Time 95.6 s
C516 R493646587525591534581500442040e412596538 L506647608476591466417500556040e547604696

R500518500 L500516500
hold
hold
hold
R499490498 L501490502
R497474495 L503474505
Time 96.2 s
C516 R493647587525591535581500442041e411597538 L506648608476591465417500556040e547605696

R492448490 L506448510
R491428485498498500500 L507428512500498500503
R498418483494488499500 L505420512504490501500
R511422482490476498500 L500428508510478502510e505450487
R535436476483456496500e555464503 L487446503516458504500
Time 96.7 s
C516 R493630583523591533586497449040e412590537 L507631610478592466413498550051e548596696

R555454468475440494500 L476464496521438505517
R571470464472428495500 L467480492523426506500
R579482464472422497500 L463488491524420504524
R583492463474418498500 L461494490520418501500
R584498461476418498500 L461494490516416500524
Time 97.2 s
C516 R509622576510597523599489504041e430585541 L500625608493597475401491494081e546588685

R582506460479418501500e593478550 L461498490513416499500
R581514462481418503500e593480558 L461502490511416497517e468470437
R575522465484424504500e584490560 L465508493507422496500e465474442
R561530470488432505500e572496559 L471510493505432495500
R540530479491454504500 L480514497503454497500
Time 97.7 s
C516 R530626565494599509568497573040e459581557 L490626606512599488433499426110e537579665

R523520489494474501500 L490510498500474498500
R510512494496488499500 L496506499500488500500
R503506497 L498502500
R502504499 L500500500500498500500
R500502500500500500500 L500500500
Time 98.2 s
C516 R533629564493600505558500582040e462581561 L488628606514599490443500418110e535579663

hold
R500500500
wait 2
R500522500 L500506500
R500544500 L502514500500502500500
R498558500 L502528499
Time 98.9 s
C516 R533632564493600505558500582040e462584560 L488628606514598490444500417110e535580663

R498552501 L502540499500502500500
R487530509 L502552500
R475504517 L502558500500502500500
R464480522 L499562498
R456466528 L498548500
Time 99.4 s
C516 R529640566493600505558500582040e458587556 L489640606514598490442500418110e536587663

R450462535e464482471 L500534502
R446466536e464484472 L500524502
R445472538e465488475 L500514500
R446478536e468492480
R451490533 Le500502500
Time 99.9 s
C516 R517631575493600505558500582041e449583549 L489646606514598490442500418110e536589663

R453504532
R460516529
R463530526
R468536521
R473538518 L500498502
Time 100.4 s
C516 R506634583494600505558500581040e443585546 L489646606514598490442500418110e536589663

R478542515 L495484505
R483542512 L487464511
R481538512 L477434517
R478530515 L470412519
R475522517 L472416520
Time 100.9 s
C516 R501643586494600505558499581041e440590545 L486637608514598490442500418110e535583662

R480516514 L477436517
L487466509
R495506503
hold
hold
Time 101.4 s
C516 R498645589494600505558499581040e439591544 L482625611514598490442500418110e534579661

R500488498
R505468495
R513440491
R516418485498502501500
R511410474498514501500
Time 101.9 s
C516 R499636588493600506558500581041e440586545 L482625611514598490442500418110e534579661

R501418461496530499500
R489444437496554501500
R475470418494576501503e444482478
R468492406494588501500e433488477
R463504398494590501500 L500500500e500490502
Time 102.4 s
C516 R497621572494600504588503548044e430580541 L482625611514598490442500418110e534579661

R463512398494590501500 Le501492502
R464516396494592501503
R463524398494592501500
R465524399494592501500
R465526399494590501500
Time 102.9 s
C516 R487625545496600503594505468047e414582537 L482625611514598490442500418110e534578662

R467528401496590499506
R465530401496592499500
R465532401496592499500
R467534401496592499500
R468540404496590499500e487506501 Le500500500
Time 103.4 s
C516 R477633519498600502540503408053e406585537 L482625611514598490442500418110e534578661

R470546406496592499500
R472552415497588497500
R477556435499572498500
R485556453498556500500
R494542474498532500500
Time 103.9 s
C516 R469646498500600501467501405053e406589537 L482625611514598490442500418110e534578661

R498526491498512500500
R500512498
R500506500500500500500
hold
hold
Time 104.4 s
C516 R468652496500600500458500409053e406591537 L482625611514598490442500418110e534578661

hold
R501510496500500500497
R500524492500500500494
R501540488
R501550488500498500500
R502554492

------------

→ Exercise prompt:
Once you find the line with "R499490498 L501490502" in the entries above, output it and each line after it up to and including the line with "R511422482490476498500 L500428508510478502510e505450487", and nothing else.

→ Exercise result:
R499490498 L501490502
R497474495 L503474505
Time 96.2 s
C516 R493647587525591535581500442041e411597538 L506648608476591465417500556040e547605696

R492448490 L506448510
R491428485498498500500 L507428512500498500503
R498418483494488499500 L505420512504490501500
R511422482490476498500 L500428508510478502510e505450487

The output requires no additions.